Een oplosmiddel is de stof die in grotere hoeveelheden deel uitmaakt van een oplossing. De oplossing bestaat uit de combinatie en behandeling van een opgeloste stof (in een kleinere hoeveelheid, meestal vast of vloeibaar maar met een hogere concentratie) en een oplosmiddel (vloeistof met gunstige eigenschappen om die opgeloste stof correct op te lossen). De universele opgeloste stof is water, vanwege zijn neutraliteit in het proces en zijn gemakkelijke aanpassing aan de transformatie van nieuwe moleculen van andere elementen.
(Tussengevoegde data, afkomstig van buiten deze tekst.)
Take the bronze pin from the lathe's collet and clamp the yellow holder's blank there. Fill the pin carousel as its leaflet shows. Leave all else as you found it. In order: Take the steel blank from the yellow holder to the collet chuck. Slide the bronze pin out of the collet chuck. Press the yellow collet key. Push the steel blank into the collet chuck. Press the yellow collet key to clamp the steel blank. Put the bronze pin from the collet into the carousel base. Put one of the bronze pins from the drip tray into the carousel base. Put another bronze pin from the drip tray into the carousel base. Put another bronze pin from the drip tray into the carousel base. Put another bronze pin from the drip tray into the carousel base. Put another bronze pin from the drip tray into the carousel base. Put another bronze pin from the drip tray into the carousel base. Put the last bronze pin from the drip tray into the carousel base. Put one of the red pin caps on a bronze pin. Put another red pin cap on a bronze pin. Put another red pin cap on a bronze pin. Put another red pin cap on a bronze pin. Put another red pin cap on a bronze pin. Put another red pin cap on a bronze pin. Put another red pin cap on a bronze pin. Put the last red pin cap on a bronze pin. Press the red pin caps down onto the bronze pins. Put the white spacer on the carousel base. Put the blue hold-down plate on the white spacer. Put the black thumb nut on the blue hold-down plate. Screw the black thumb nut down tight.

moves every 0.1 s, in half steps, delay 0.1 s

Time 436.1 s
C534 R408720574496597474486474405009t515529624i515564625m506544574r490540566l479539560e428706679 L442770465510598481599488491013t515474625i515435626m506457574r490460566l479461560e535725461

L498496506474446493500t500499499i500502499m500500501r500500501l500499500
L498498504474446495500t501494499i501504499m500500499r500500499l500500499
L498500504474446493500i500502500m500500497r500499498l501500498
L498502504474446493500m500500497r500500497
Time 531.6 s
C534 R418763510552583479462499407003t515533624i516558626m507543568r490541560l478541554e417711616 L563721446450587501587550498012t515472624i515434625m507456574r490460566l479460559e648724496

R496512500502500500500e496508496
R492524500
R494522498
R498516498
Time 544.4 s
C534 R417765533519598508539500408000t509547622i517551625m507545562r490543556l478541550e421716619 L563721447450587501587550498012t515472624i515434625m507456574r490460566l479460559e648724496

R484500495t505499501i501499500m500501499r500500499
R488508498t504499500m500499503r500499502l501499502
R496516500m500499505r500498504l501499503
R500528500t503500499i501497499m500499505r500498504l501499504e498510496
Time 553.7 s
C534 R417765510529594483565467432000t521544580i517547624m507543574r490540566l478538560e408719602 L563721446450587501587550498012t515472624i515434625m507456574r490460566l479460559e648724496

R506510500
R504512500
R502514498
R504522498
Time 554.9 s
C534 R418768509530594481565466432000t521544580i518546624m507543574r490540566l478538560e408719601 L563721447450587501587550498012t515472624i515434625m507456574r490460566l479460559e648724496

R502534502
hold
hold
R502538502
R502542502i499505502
Het oplosmiddel is ook bekend als oplosmiddel, aangezien de opgeloste stof wanneer deze in contact komt met het oplosmiddel, dit zich door de ruimte van het oplosmiddel verspreidt en aangezien de laatste een grotere hoeveelheid heeft, omhult en voedt het de opgeloste moleculen die een verbinding vormen met gecombineerde eigenschappen van de vaste stof en de vloeistof, dit proces staat bij de bereiding van oplossingen bekend als Solvation.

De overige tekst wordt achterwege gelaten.